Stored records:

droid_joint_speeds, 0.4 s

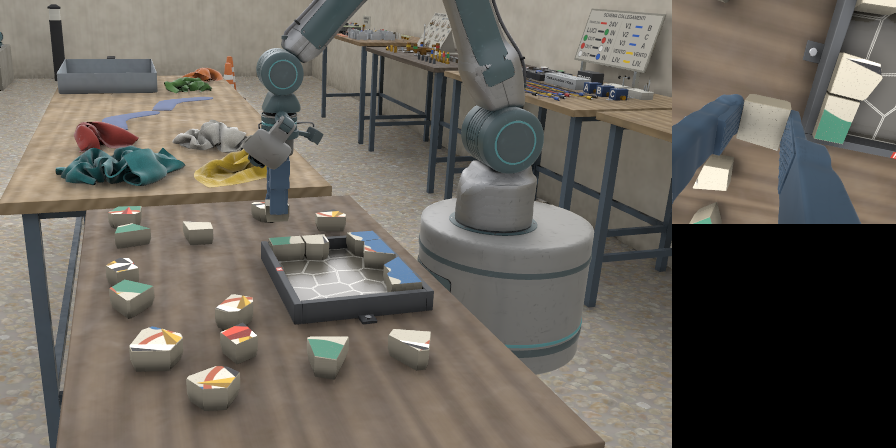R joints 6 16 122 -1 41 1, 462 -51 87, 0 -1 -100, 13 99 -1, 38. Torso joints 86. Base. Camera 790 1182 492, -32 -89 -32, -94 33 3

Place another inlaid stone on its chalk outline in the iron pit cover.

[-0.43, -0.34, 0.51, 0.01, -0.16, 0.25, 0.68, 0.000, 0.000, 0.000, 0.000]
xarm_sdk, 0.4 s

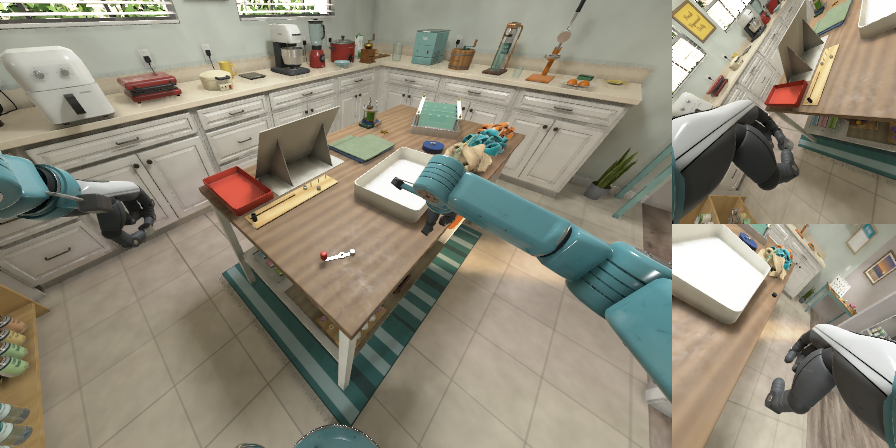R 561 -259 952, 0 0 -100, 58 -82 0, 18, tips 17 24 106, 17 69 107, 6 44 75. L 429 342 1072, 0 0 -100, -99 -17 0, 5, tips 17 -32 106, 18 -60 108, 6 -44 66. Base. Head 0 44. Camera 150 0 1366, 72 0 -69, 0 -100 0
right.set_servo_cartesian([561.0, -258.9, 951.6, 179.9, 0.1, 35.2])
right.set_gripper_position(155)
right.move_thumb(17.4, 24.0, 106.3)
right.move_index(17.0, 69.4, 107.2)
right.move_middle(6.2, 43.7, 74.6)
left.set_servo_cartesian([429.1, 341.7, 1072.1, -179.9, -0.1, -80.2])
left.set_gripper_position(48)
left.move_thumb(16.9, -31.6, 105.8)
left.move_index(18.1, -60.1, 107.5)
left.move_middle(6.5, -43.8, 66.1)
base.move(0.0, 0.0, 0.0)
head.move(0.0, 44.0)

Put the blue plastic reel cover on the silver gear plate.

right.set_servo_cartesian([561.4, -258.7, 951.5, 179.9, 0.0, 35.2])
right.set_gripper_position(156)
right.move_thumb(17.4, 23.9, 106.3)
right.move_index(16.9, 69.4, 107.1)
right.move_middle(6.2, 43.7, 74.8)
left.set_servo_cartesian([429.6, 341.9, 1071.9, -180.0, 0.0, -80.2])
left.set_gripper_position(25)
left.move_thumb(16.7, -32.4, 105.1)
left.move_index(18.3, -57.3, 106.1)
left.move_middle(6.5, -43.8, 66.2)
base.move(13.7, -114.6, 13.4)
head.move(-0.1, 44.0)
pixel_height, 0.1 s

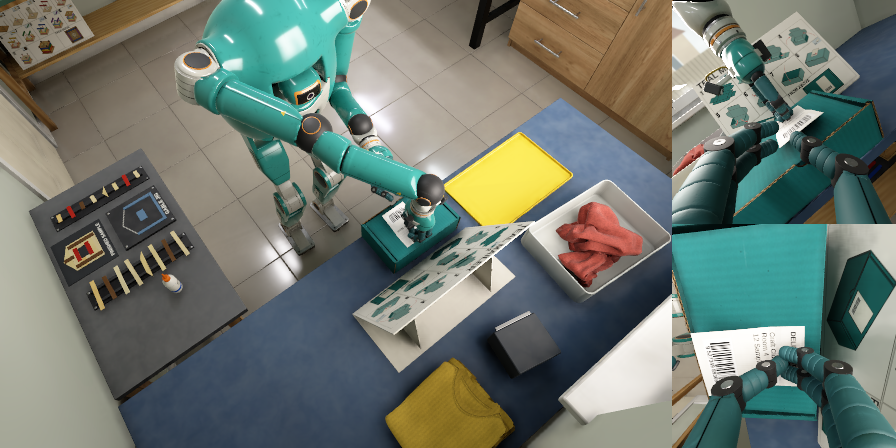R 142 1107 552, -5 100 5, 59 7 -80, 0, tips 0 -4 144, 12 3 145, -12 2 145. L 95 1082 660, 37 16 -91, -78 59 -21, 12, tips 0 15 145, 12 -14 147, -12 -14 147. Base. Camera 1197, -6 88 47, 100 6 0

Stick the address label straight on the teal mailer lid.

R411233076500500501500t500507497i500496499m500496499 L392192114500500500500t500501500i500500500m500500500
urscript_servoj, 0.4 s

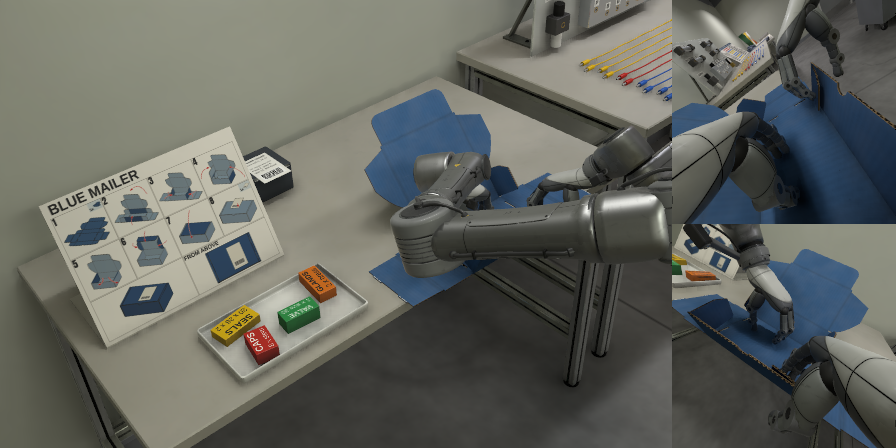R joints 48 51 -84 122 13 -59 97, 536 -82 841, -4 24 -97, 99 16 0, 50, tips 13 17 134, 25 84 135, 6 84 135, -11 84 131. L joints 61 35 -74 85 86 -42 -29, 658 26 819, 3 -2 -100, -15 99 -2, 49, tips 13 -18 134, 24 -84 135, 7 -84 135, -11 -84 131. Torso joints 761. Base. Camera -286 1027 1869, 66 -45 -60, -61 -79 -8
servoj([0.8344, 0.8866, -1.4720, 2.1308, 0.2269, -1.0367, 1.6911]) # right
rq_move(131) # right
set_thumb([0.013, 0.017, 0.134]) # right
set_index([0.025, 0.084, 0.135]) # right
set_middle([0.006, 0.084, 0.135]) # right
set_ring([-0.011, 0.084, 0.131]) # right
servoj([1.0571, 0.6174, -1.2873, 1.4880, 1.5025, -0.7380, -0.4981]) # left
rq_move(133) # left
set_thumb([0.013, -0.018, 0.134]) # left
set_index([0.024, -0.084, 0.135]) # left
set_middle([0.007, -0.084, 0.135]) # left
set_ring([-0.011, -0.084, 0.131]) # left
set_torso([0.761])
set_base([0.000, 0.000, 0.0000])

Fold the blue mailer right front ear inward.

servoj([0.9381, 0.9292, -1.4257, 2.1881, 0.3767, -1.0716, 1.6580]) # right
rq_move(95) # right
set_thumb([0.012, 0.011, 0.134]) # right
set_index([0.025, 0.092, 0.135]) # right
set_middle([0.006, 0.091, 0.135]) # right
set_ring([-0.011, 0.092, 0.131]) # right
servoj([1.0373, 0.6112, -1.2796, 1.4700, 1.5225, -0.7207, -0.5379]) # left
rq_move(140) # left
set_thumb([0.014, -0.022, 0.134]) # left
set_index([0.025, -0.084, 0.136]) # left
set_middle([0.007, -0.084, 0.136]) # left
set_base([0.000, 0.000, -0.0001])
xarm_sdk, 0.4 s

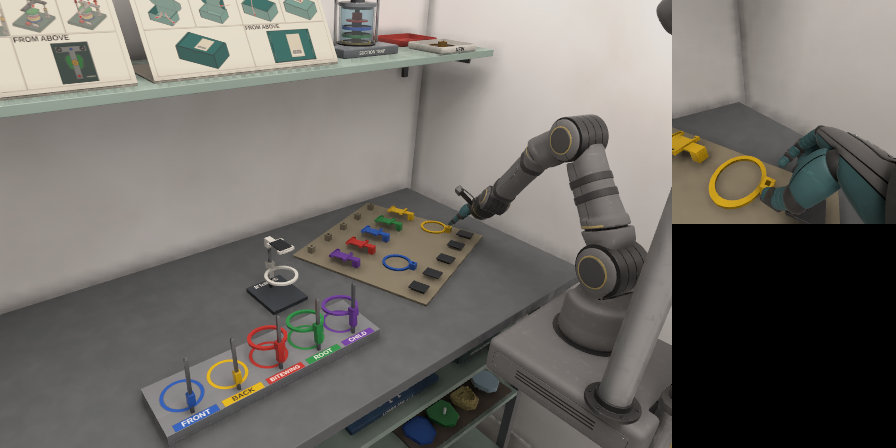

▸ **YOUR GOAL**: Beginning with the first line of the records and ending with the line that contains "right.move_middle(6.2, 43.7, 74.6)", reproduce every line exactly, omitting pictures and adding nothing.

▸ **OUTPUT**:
droid_joint_speeds, 0.4 s

R joints 6 16 122 -1 41 1, 462 -51 87, 0 -1 -100, 13 99 -1, 38. Torso joints 86. Base. Camera 790 1182 492, -32 -89 -32, -94 33 3

Place another inlaid stone on its chalk outline in the iron pit cover.

[-0.43, -0.34, 0.51, 0.01, -0.16, 0.25, 0.68, 0.000, 0.000, 0.000, 0.000]
xarm_sdk, 0.4 s

R 561 -259 952, 0 0 -100, 58 -82 0, 18, tips 17 24 106, 17 69 107, 6 44 75. L 429 342 1072, 0 0 -100, -99 -17 0, 5, tips 17 -32 106, 18 -60 108, 6 -44 66. Base. Head 0 44. Camera 150 0 1366, 72 0 -69, 0 -100 0
right.set_servo_cartesian([561.0, -258.9, 951.6, 179.9, 0.1, 35.2])
right.set_gripper_position(155)
right.move_thumb(17.4, 24.0, 106.3)
right.move_index(17.0, 69.4, 107.2)
right.move_middle(6.2, 43.7, 74.6)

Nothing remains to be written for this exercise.